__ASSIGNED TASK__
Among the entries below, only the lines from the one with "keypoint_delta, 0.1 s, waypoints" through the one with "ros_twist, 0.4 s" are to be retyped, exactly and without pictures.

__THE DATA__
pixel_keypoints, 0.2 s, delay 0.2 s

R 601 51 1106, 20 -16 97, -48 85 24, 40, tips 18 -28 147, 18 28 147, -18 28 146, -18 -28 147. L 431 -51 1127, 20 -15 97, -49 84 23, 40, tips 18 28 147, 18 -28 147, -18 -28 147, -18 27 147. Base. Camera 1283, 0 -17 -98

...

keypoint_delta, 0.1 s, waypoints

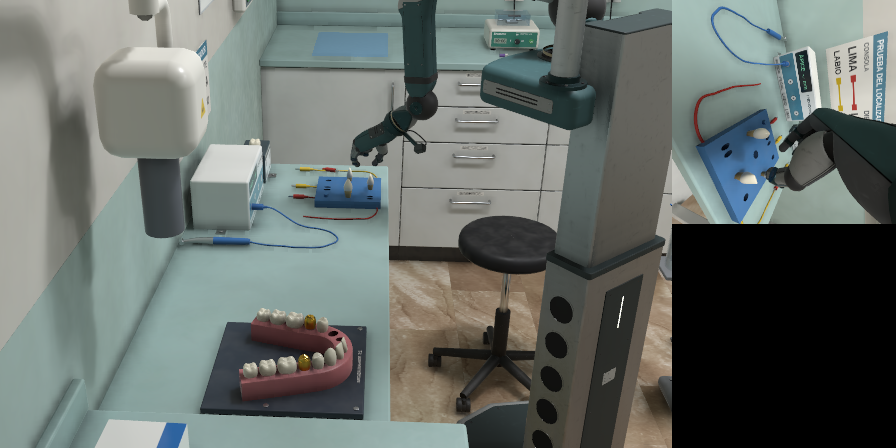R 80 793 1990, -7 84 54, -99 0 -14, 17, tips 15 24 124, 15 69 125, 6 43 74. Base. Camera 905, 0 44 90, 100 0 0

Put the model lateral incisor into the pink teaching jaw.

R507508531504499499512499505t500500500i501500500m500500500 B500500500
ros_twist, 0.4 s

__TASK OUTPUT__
keypoint_delta, 0.1 s, waypoints

R 80 793 1990, -7 84 54, -99 0 -14, 17, tips 15 24 124, 15 69 125, 6 43 74. Base. Camera 905, 0 44 90, 100 0 0

Put the model lateral incisor into the pink teaching jaw.

R507508531504499499512499505t500500500i501500500m500500500 B500500500
ros_twist, 0.4 s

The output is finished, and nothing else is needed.